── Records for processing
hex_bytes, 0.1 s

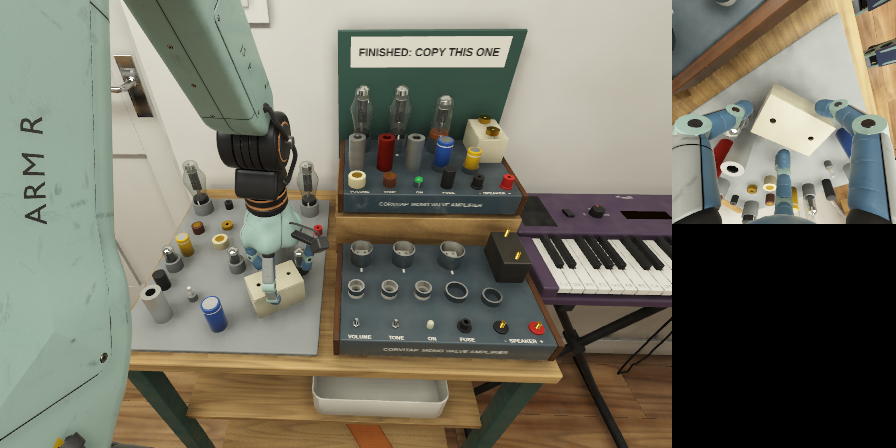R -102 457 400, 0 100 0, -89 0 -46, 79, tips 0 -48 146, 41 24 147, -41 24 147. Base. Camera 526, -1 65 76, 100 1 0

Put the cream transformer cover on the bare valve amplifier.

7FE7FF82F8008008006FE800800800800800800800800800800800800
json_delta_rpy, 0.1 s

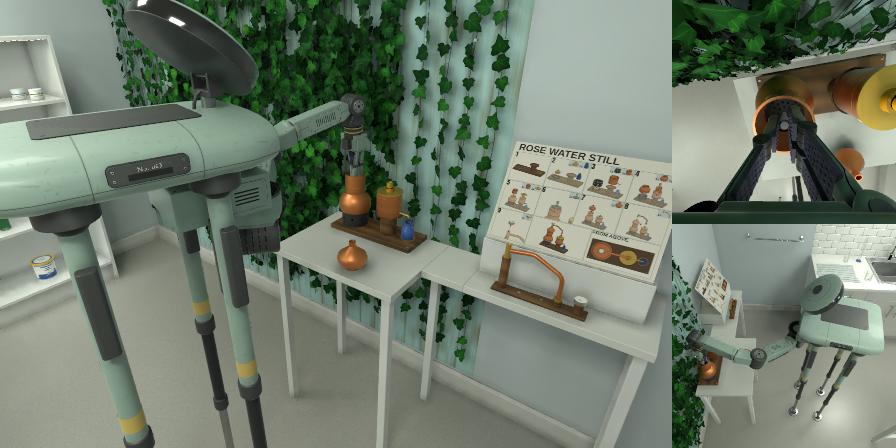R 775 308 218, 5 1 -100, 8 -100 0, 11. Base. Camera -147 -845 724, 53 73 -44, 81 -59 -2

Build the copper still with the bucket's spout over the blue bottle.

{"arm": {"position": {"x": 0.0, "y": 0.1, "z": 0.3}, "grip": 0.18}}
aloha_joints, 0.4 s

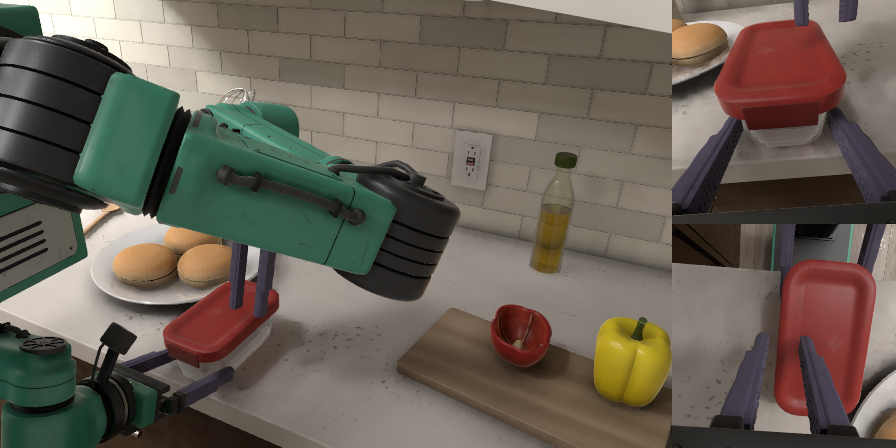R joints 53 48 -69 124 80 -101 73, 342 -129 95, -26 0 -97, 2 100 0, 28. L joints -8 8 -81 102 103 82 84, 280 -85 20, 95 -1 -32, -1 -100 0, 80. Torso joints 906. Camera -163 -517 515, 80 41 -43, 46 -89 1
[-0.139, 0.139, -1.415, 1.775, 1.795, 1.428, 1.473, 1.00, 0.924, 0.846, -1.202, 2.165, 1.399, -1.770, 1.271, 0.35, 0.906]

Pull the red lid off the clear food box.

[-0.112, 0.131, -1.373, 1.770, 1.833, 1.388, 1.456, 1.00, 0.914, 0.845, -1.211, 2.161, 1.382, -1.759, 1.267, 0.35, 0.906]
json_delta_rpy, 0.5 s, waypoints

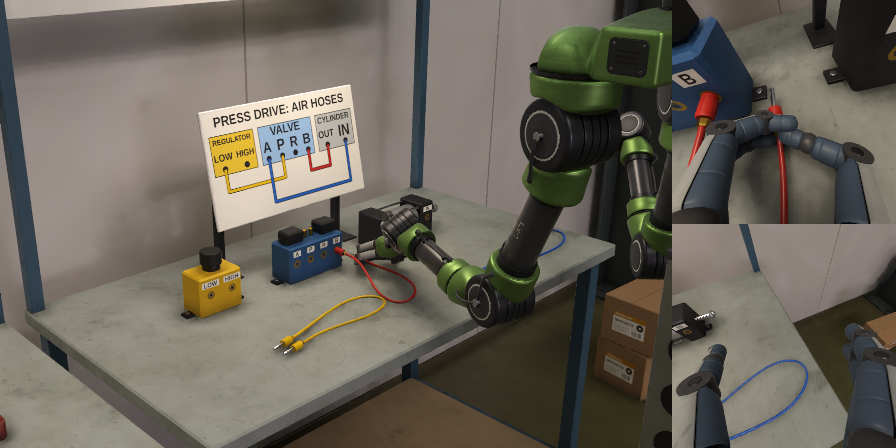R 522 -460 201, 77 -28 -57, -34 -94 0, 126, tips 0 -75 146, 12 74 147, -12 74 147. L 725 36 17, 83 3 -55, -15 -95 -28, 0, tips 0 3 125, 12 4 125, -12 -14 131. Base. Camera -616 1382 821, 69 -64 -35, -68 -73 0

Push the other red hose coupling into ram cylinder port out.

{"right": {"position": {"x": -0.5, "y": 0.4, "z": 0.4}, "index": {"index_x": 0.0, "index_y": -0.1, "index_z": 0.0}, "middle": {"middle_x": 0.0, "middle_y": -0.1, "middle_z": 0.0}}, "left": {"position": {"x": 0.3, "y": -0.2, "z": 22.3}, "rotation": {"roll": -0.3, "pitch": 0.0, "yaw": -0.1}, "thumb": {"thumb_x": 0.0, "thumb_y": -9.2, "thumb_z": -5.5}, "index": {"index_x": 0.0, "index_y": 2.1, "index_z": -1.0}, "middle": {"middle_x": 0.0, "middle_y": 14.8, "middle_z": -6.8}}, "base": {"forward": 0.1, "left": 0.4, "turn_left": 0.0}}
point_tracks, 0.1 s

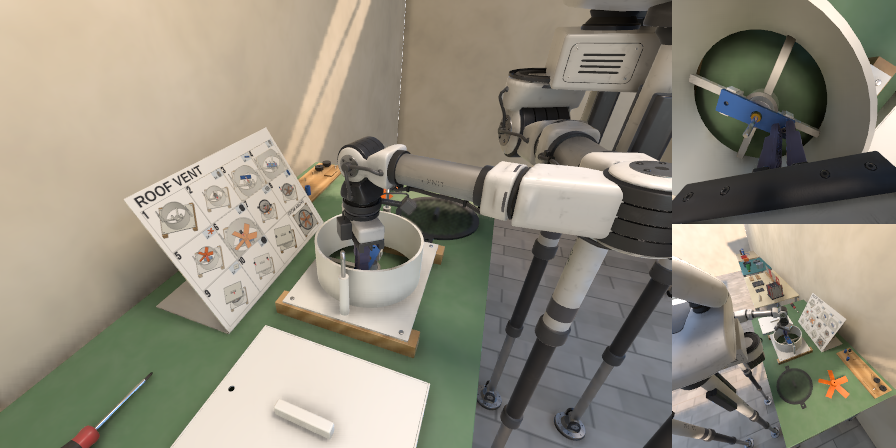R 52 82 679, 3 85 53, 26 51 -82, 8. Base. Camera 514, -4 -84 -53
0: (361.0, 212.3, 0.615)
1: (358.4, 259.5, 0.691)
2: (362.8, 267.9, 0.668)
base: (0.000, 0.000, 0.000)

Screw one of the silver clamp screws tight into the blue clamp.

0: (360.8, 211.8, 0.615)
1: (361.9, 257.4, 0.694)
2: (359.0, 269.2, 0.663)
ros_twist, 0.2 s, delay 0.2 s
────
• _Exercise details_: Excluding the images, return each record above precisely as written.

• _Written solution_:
hex_bytes, 0.1 s

R -102 457 400, 0 100 0, -89 0 -46, 79, tips 0 -48 146, 41 24 147, -41 24 147. Base. Camera 526, -1 65 76, 100 1 0

Put the cream transformer cover on the bare valve amplifier.

7FE7FF82F8008008006FE800800800800800800800800800800800800
json_delta_rpy, 0.1 s

R 775 308 218, 5 1 -100, 8 -100 0, 11. Base. Camera -147 -845 724, 53 73 -44, 81 -59 -2

Build the copper still with the bucket's spout over the blue bottle.

{"arm": {"position": {"x": 0.0, "y": 0.1, "z": 0.3}, "grip": 0.18}}
aloha_joints, 0.4 s

R joints 53 48 -69 124 80 -101 73, 342 -129 95, -26 0 -97, 2 100 0, 28. L joints -8 8 -81 102 103 82 84, 280 -85 20, 95 -1 -32, -1 -100 0, 80. Torso joints 906. Camera -163 -517 515, 80 41 -43, 46 -89 1
[-0.139, 0.139, -1.415, 1.775, 1.795, 1.428, 1.473, 1.00, 0.924, 0.846, -1.202, 2.165, 1.399, -1.770, 1.271, 0.35, 0.906]

Pull the red lid off the clear food box.

[-0.112, 0.131, -1.373, 1.770, 1.833, 1.388, 1.456, 1.00, 0.914, 0.845, -1.211, 2.161, 1.382, -1.759, 1.267, 0.35, 0.906]
json_delta_rpy, 0.5 s, waypoints

R 522 -460 201, 77 -28 -57, -34 -94 0, 126, tips 0 -75 146, 12 74 147, -12 74 147. L 725 36 17, 83 3 -55, -15 -95 -28, 0, tips 0 3 125, 12 4 125, -12 -14 131. Base. Camera -616 1382 821, 69 -64 -35, -68 -73 0

Push the other red hose coupling into ram cylinder port out.

{"right": {"position": {"x": -0.5, "y": 0.4, "z": 0.4}, "index": {"index_x": 0.0, "index_y": -0.1, "index_z": 0.0}, "middle": {"middle_x": 0.0, "middle_y": -0.1, "middle_z": 0.0}}, "left": {"position": {"x": 0.3, "y": -0.2, "z": 22.3}, "rotation": {"roll": -0.3, "pitch": 0.0, "yaw": -0.1}, "thumb": {"thumb_x": 0.0, "thumb_y": -9.2, "thumb_z": -5.5}, "index": {"index_x": 0.0, "index_y": 2.1, "index_z": -1.0}, "middle": {"middle_x": 0.0, "middle_y": 14.8, "middle_z": -6.8}}, "base": {"forward": 0.1, "left": 0.4, "turn_left": 0.0}}
point_tracks, 0.1 s

R 52 82 679, 3 85 53, 26 51 -82, 8. Base. Camera 514, -4 -84 -53
0: (361.0, 212.3, 0.615)
1: (358.4, 259.5, 0.691)
2: (362.8, 267.9, 0.668)
base: (0.000, 0.000, 0.000)

Screw one of the silver clamp screws tight into the blue clamp.

0: (360.8, 211.8, 0.615)
1: (361.9, 257.4, 0.694)
2: (359.0, 269.2, 0.663)
ros_twist, 0.2 s, delay 0.2 s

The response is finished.